My suggestion to you - let the flute issue go unless you are dirt-poor and desperate for the money. Try and leave the child support issue away from her if you can (my daughter said that was a sore spot with her. Whenever she'd tell me she needed clothes or school supplies, I would say that since I pay her dad $450 per month, she shouldn't be asking ME for anything. While it's the truth, I also realized I needed to leave her out of that and take that issue up with her dad).

Even though she may never use the flute again and seems ungrateful for you even buying it in the first place, for some reason, this flute means something to her. I wouldn't ask her to pay half, I'd just let her have the damn thing and drop it completely. That's just my take and how *I* would handle the situation with my own kid if it were me. Obviously, I don't know you or your situation and I'm not passing judgment, just simply a suggestion.

Try and rebuild your relationship slowly over time. My husband was just told by his therapist that teenage girls can really test a parent's patience, will, strength and on and on. Some do it out of spite when told no. Some do it because they simply want to try and rule their parents. Some do it without even realizing it. All I know is that I wouldn't give up what my daughter and I now have for anything.

If you can, I'd suggest to send her a message/email/voicemail/whatever and just let her know that you'd love to hear her voice just once a week.

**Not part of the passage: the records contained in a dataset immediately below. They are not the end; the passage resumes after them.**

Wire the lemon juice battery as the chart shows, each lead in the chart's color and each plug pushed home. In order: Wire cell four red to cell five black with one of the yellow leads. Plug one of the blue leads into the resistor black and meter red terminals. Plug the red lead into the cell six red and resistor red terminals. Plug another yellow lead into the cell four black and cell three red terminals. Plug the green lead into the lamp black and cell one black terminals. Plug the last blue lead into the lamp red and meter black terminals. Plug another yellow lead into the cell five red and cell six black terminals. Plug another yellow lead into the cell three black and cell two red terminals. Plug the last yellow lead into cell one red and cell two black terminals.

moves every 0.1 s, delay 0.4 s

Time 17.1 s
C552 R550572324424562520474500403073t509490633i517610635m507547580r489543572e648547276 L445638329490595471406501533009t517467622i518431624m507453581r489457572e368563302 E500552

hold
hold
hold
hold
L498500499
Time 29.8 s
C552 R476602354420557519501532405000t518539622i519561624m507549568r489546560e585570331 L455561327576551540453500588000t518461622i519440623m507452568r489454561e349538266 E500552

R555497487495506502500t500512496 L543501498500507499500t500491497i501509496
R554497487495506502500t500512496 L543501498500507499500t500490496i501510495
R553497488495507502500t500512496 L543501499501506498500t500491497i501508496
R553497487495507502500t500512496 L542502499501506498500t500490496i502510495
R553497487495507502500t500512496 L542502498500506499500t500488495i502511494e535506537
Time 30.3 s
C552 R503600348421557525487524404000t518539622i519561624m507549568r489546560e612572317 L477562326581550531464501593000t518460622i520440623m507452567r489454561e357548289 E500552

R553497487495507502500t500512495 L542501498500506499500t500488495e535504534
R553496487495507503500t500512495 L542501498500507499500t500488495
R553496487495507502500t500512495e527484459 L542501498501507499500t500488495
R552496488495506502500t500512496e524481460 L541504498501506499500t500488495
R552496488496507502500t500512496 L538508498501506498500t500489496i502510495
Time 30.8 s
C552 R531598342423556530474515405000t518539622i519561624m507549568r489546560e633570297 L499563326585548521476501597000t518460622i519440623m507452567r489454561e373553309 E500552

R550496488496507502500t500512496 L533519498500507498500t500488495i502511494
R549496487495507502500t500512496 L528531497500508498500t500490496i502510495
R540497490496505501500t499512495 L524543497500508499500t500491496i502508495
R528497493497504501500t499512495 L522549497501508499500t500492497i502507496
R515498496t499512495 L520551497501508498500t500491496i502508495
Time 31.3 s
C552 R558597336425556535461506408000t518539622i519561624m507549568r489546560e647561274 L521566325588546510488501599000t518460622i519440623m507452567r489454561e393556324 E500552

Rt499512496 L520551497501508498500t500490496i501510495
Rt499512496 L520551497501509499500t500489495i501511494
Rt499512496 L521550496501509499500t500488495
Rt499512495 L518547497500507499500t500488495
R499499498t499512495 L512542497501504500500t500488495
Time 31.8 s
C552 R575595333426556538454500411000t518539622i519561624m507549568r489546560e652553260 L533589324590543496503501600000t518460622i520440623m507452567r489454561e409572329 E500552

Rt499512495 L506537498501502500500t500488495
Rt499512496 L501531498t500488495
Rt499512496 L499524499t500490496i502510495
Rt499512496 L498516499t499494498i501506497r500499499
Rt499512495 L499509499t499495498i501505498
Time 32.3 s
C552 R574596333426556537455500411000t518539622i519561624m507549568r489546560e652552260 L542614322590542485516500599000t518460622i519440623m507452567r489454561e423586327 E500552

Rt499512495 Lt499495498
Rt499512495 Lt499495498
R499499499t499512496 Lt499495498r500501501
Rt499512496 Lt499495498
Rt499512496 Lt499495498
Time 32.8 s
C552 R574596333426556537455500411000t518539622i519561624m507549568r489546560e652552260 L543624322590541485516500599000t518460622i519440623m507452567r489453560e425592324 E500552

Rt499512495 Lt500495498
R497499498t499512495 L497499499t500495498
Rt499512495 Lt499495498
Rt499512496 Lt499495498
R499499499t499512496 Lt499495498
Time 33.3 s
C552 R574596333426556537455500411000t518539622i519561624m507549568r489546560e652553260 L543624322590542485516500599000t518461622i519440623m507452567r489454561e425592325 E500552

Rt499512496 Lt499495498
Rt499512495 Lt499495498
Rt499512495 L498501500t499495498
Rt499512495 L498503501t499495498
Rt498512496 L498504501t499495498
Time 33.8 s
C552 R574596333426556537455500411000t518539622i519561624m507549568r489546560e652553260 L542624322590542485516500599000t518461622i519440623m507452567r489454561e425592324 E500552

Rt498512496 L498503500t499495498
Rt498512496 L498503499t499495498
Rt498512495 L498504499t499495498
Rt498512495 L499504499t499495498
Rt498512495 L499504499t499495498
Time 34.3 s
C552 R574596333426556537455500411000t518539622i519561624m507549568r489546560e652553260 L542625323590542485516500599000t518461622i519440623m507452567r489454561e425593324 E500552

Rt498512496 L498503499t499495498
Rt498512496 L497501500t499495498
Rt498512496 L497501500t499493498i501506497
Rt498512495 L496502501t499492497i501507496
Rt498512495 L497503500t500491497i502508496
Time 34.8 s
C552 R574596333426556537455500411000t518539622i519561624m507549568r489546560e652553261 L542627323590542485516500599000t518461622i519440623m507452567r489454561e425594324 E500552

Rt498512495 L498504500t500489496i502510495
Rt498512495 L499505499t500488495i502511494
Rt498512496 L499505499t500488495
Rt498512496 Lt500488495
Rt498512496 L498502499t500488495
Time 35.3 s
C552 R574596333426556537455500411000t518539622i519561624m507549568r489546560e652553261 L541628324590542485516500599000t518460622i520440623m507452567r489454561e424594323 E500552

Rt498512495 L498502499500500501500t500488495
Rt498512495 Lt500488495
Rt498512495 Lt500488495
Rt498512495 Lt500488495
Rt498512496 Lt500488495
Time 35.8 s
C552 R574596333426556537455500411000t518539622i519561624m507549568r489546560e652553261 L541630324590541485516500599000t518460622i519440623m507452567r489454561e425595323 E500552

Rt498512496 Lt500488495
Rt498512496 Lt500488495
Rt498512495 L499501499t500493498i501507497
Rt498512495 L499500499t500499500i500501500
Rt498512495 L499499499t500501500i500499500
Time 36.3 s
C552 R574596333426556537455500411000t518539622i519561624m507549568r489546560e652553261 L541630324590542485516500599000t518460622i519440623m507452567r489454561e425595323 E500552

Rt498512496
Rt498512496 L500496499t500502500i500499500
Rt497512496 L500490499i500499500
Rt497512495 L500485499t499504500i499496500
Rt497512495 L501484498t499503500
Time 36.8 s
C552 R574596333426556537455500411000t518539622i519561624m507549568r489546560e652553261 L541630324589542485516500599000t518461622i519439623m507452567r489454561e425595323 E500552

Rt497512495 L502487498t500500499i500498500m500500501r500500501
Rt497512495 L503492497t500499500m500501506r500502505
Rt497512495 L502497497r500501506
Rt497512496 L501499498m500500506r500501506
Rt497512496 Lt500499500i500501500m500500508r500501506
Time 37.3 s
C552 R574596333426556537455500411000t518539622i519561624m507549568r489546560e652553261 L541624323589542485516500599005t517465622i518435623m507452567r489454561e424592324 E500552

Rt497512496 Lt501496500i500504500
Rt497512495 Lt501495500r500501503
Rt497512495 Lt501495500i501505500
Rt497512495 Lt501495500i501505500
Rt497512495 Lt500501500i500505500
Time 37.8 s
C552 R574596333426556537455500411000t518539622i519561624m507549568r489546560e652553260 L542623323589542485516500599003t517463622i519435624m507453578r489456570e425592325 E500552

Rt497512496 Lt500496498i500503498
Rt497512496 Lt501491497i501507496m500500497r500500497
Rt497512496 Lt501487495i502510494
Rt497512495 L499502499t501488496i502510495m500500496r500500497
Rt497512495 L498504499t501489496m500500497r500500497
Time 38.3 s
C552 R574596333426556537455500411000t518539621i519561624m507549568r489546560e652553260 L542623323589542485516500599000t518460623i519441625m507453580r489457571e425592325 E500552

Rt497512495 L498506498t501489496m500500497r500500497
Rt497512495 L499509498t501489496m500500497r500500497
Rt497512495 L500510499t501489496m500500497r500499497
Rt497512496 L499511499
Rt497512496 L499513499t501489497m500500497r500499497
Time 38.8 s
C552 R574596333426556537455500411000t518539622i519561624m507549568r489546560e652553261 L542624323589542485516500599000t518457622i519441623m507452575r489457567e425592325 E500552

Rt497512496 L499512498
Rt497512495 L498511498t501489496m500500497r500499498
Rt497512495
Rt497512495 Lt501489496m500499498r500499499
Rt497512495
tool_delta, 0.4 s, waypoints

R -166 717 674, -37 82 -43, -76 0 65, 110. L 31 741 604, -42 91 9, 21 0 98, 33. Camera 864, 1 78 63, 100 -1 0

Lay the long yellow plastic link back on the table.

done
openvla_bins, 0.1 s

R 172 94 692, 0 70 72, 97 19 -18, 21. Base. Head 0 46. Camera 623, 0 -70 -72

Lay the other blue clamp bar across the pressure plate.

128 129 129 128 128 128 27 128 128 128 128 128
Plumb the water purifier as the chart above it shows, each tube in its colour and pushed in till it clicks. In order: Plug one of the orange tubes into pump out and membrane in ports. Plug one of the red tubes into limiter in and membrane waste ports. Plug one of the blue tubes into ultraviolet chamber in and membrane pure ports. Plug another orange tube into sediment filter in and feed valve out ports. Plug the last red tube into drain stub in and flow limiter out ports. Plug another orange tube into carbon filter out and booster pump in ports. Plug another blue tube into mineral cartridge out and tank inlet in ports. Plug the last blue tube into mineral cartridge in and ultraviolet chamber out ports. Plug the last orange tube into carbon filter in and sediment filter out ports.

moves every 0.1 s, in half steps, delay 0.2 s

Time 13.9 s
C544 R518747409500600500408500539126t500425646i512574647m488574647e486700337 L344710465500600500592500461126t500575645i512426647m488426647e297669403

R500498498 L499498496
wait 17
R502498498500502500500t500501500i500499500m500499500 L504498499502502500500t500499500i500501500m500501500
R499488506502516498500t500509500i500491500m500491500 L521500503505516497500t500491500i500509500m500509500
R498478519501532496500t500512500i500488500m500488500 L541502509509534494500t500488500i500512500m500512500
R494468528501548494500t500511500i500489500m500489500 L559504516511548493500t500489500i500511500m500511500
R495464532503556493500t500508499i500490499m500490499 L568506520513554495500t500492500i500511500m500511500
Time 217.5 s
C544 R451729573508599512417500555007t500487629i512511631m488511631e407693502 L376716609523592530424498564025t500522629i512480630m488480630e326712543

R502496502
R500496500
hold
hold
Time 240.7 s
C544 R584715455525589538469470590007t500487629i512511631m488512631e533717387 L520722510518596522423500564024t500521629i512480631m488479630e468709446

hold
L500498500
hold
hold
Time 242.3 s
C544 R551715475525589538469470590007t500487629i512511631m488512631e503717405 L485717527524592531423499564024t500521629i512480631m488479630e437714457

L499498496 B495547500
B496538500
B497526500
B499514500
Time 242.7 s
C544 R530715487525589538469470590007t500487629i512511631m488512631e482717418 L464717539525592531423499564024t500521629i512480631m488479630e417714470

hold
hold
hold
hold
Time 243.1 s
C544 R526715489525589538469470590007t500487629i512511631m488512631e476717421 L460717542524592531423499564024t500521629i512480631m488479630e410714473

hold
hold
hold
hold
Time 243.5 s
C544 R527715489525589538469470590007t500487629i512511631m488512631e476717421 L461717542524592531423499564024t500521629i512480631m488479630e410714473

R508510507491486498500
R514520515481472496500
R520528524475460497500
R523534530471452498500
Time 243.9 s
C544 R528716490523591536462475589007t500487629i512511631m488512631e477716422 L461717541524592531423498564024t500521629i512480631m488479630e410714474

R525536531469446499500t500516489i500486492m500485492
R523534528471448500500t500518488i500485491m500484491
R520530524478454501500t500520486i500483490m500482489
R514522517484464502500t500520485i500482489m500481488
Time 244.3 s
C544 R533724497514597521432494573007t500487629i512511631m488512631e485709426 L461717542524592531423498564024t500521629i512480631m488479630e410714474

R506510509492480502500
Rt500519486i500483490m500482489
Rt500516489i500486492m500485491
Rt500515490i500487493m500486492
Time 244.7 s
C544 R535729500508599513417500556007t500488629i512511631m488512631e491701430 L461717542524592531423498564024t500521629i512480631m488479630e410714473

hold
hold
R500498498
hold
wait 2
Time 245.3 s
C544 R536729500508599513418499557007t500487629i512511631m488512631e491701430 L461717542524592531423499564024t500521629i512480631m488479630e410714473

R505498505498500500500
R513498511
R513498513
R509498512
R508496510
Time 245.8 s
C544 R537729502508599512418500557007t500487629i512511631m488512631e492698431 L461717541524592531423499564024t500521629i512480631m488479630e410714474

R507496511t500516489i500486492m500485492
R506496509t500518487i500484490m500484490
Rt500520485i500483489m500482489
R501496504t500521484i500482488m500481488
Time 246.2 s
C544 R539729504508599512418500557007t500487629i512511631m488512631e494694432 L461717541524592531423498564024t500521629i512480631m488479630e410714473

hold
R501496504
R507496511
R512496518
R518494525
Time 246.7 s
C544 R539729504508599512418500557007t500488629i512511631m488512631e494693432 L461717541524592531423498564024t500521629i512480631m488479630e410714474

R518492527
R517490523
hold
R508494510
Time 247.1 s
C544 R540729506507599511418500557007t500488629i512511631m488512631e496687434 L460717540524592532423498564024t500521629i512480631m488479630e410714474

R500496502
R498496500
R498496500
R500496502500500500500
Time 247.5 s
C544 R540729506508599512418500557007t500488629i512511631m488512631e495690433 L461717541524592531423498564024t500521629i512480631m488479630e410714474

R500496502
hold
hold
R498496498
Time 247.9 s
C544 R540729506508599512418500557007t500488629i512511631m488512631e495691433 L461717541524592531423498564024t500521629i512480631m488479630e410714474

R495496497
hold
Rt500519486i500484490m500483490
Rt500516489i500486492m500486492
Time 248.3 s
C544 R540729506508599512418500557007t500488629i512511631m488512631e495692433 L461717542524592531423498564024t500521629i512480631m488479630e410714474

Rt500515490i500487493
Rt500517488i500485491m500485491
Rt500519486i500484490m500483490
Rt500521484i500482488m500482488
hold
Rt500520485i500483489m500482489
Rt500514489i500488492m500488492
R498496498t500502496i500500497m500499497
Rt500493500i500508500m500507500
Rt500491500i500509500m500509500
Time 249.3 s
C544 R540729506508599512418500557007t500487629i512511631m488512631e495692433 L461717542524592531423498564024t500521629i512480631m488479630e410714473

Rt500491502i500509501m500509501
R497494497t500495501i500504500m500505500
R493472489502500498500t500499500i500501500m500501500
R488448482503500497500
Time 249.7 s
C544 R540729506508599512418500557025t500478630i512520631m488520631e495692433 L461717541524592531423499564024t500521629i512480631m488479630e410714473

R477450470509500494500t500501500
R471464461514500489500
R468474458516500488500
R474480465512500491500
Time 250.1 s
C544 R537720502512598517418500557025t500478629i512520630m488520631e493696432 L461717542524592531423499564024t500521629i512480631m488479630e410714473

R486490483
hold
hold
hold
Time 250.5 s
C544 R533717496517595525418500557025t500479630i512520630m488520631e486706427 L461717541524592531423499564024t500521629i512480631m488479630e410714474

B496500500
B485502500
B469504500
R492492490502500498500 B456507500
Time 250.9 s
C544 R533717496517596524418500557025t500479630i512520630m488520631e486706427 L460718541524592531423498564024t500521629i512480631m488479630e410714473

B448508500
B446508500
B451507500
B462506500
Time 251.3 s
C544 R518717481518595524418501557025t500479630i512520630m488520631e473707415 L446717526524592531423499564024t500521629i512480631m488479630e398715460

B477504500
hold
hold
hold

Sure, the IM, FB msg, texts can all be fine day-to-day, but let her know you miss that connection with her and want to get back to yourselves. Tell her it would mean the world to you if she just called you or would show up on your doorstep out of the blue!

Let me know if I can be of any help or if you just care to vent. I'm here and not going to judge you, your parenting style, your life. I don't know you and wouldn't say the nasty things that other perfect strangers here seem to think is appropriate or that they have a right to do.
Thank you. This is the kind of reply I was hoping for...Constructive criticism, and honest suggestions.